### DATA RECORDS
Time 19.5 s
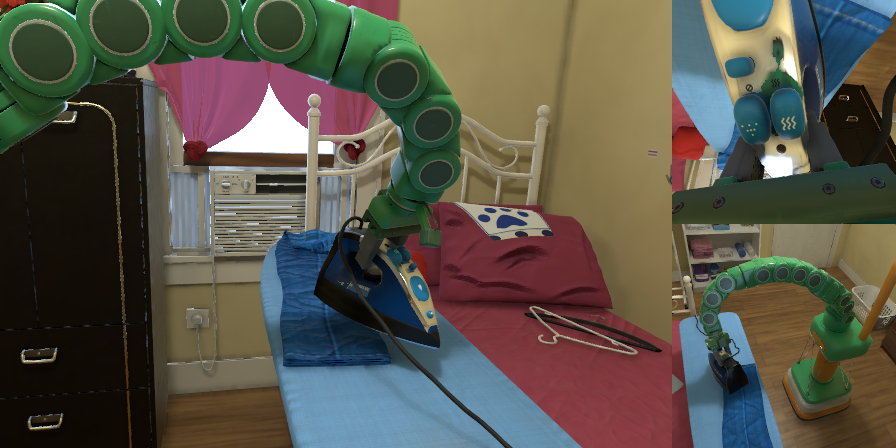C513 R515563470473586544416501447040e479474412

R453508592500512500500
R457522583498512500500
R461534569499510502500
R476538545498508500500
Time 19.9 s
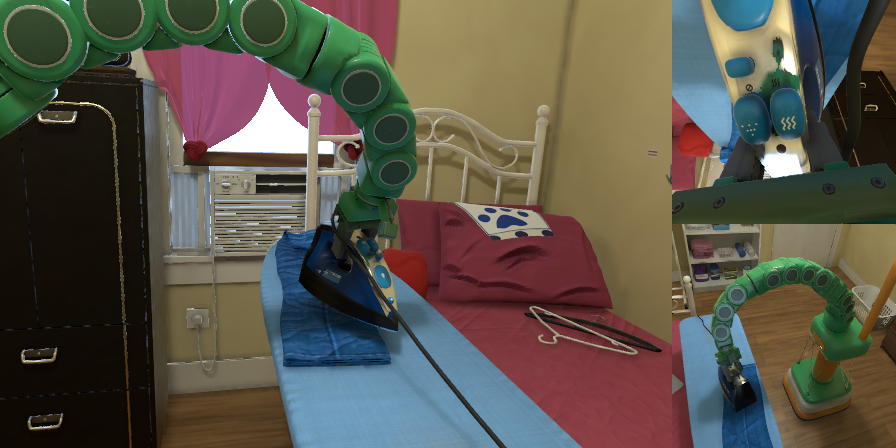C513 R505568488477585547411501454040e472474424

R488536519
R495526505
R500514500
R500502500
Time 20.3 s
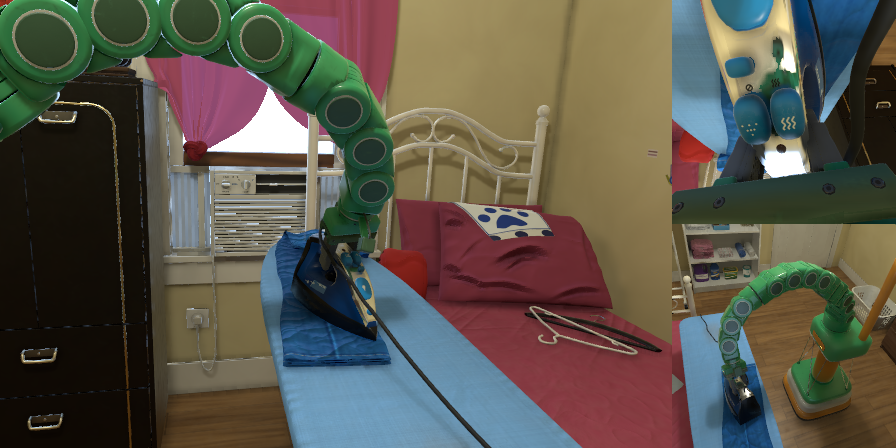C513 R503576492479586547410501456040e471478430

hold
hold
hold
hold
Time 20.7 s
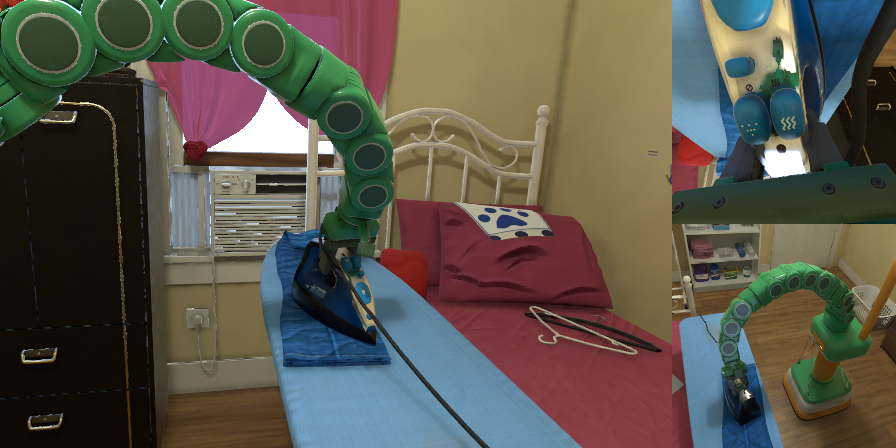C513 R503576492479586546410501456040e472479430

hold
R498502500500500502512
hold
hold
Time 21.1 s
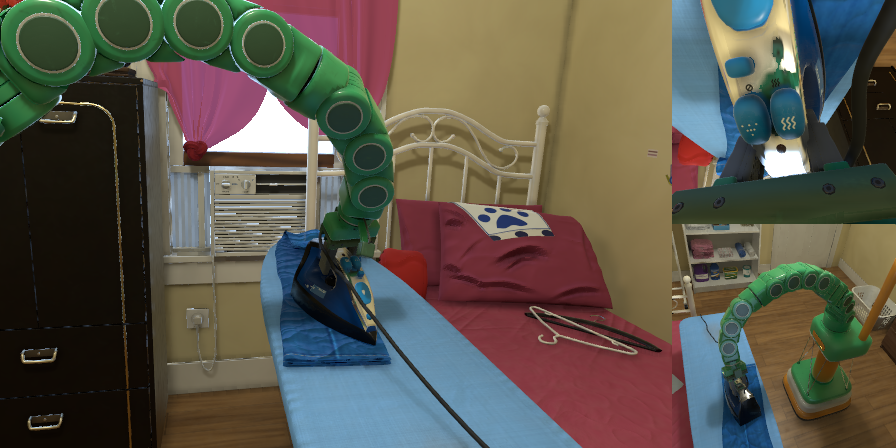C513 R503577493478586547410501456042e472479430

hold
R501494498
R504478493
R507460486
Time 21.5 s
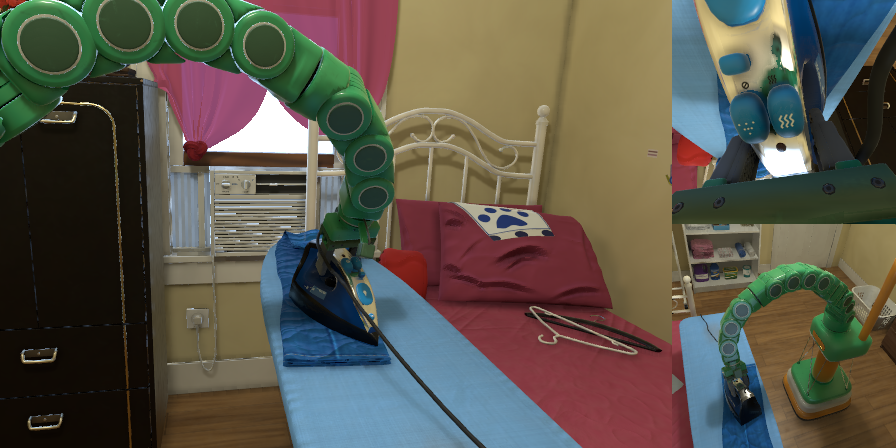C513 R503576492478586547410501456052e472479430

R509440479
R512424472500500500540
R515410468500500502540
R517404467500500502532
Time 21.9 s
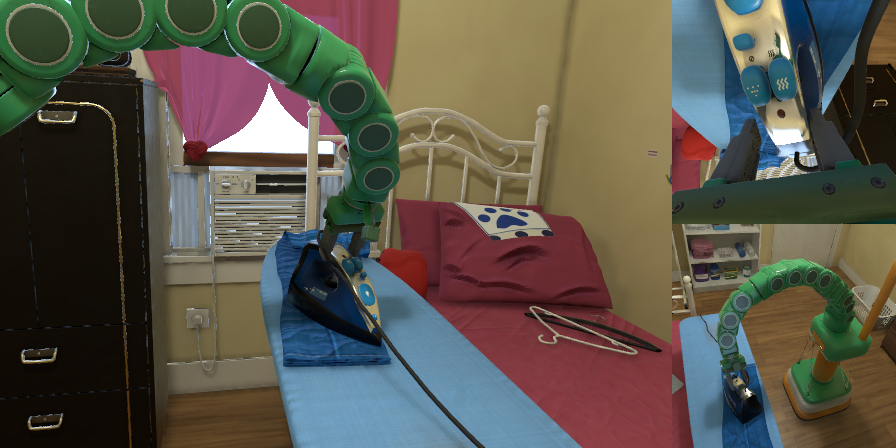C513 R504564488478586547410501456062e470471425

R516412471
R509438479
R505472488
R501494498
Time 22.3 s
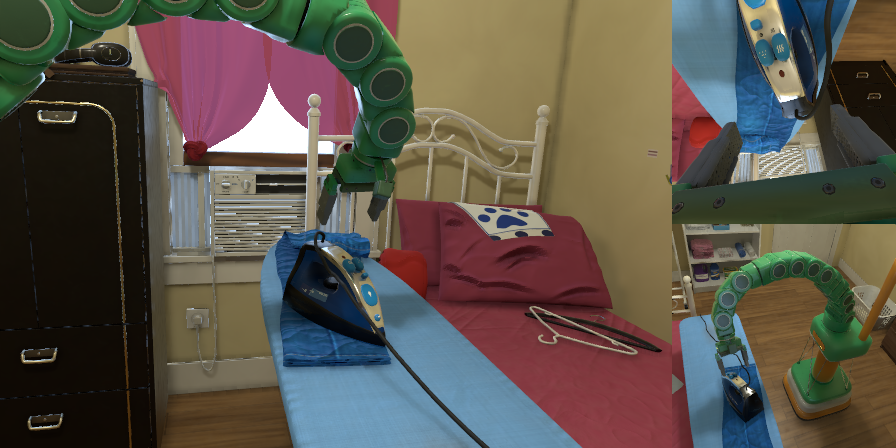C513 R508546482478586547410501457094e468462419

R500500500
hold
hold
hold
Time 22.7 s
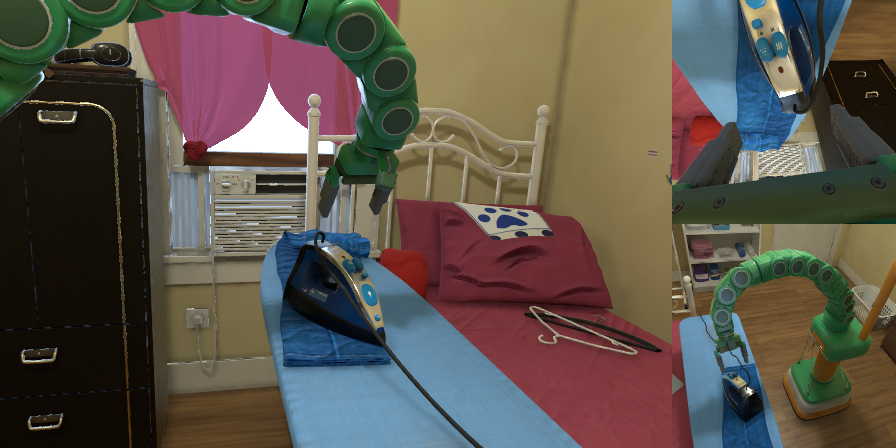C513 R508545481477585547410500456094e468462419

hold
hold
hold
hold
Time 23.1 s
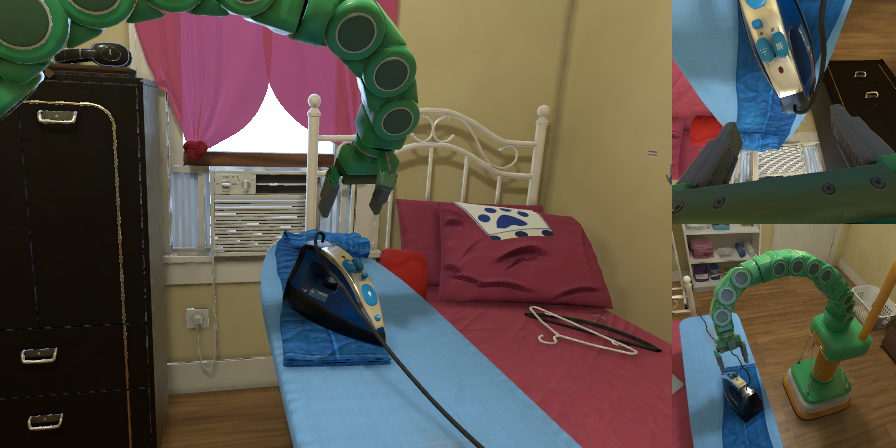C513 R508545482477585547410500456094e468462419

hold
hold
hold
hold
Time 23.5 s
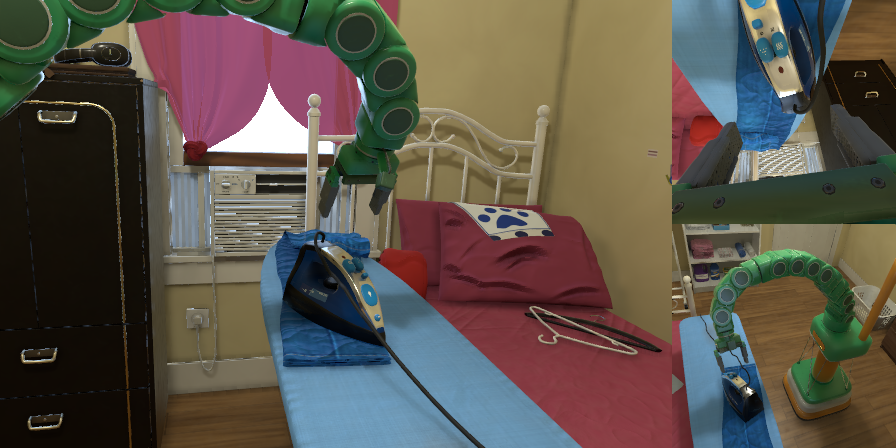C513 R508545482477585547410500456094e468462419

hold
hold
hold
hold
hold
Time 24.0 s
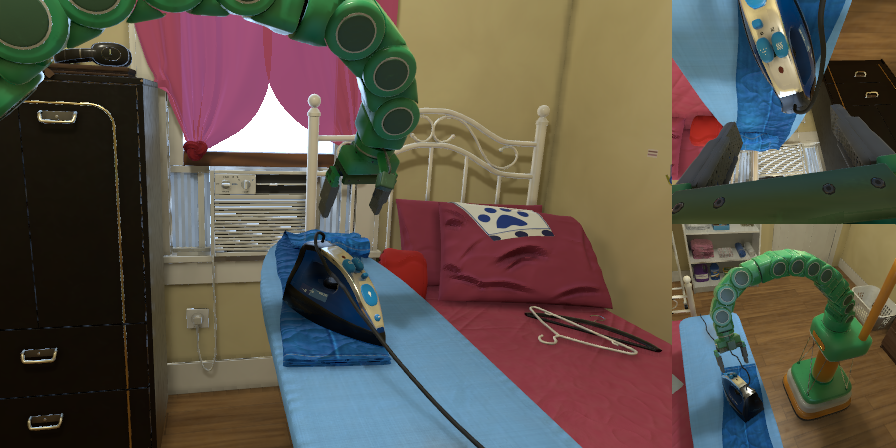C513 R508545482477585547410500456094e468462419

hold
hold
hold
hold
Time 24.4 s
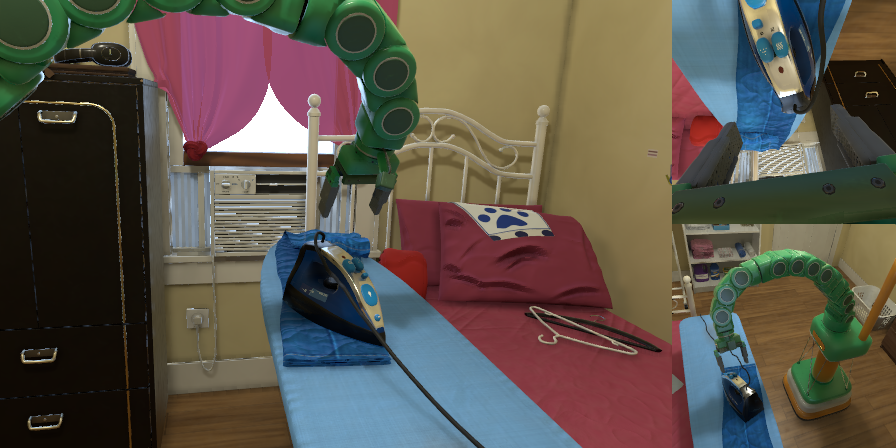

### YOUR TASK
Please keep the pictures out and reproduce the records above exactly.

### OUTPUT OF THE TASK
Time 19.5 s
C513 R515563470473586544416501447040e479474412

R453508592500512500500
R457522583498512500500
R461534569499510502500
R476538545498508500500
Time 19.9 s
C513 R505568488477585547411501454040e472474424

R488536519
R495526505
R500514500
R500502500
Time 20.3 s
C513 R503576492479586547410501456040e471478430

hold
hold
hold
hold
Time 20.7 s
C513 R503576492479586546410501456040e472479430

hold
R498502500500500502512
hold
hold
Time 21.1 s
C513 R503577493478586547410501456042e472479430

hold
R501494498
R504478493
R507460486
Time 21.5 s
C513 R503576492478586547410501456052e472479430

R509440479
R512424472500500500540
R515410468500500502540
R517404467500500502532
Time 21.9 s
C513 R504564488478586547410501456062e470471425

R516412471
R509438479
R505472488
R501494498
Time 22.3 s
C513 R508546482478586547410501457094e468462419

R500500500
hold
hold
hold
Time 22.7 s
C513 R508545481477585547410500456094e468462419

hold
hold
hold
hold
Time 23.1 s
C513 R508545482477585547410500456094e468462419

hold
hold
hold
hold
Time 23.5 s
C513 R508545482477585547410500456094e468462419

hold
hold
hold
hold
hold
Time 24.0 s
C513 R508545482477585547410500456094e468462419

hold
hold
hold
hold
Time 24.4 s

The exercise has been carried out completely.